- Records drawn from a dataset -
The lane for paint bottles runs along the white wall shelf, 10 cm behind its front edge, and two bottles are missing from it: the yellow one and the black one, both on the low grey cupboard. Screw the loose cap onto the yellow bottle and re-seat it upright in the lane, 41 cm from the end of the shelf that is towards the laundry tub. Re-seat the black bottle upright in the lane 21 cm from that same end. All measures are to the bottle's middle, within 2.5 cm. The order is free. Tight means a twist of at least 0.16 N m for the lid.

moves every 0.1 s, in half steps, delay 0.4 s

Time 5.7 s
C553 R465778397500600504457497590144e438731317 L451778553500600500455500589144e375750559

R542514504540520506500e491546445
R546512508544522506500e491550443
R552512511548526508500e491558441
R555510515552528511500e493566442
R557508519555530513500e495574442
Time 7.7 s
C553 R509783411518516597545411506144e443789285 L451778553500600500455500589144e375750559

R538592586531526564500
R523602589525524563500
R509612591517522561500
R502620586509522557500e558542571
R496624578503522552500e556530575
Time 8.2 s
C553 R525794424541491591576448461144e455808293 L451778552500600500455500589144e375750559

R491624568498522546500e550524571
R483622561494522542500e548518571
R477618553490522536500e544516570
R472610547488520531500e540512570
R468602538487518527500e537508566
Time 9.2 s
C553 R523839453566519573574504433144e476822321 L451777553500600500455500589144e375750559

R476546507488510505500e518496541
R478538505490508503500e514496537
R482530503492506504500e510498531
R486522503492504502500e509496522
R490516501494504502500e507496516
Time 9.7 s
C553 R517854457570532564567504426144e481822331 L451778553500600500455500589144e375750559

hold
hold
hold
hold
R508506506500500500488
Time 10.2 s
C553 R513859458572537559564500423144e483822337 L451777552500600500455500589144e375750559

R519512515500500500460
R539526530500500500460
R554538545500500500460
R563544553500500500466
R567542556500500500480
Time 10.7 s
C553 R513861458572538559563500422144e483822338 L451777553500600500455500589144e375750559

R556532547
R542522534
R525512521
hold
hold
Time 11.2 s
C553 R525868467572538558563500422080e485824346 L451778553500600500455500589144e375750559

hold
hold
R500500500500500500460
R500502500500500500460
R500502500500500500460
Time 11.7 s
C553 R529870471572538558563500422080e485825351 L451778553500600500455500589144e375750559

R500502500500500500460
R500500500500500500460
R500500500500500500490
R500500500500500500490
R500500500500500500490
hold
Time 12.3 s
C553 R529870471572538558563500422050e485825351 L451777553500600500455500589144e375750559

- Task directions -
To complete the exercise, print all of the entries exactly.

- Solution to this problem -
The lane for paint bottles runs along the white wall shelf, 10 cm behind its front edge, and two bottles are missing from it: the yellow one and the black one, both on the low grey cupboard. Screw the loose cap onto the yellow bottle and re-seat it upright in the lane, 41 cm from the end of the shelf that is towards the laundry tub. Re-seat the black bottle upright in the lane 21 cm from that same end. All measures are to the bottle's middle, within 2.5 cm. The order is free. Tight means a twist of at least 0.16 N m for the lid.

moves every 0.1 s, in half steps, delay 0.4 s

Time 5.7 s
C553 R465778397500600504457497590144e438731317 L451778553500600500455500589144e375750559

R542514504540520506500e491546445
R546512508544522506500e491550443
R552512511548526508500e491558441
R555510515552528511500e493566442
R557508519555530513500e495574442
Time 7.7 s
C553 R509783411518516597545411506144e443789285 L451778553500600500455500589144e375750559

R538592586531526564500
R523602589525524563500
R509612591517522561500
R502620586509522557500e558542571
R496624578503522552500e556530575
Time 8.2 s
C553 R525794424541491591576448461144e455808293 L451778552500600500455500589144e375750559

R491624568498522546500e550524571
R483622561494522542500e548518571
R477618553490522536500e544516570
R472610547488520531500e540512570
R468602538487518527500e537508566
Time 9.2 s
C553 R523839453566519573574504433144e476822321 L451777553500600500455500589144e375750559

R476546507488510505500e518496541
R478538505490508503500e514496537
R482530503492506504500e510498531
R486522503492504502500e509496522
R490516501494504502500e507496516
Time 9.7 s
C553 R517854457570532564567504426144e481822331 L451778553500600500455500589144e375750559

hold
hold
hold
hold
R508506506500500500488
Time 10.2 s
C553 R513859458572537559564500423144e483822337 L451777552500600500455500589144e375750559

R519512515500500500460
R539526530500500500460
R554538545500500500460
R563544553500500500466
R567542556500500500480
Time 10.7 s
C553 R513861458572538559563500422144e483822338 L451777553500600500455500589144e375750559

R556532547
R542522534
R525512521
hold
hold
Time 11.2 s
C553 R525868467572538558563500422080e485824346 L451778553500600500455500589144e375750559

hold
hold
R500500500500500500460
R500502500500500500460
R500502500500500500460
Time 11.7 s
C553 R529870471572538558563500422080e485825351 L451778553500600500455500589144e375750559

R500502500500500500460
R500500500500500500460
R500500500500500500490
R500500500500500500490
R500500500500500500490
hold
Time 12.3 s
C553 R529870471572538558563500422050e485825351 L451777553500600500455500589144e375750559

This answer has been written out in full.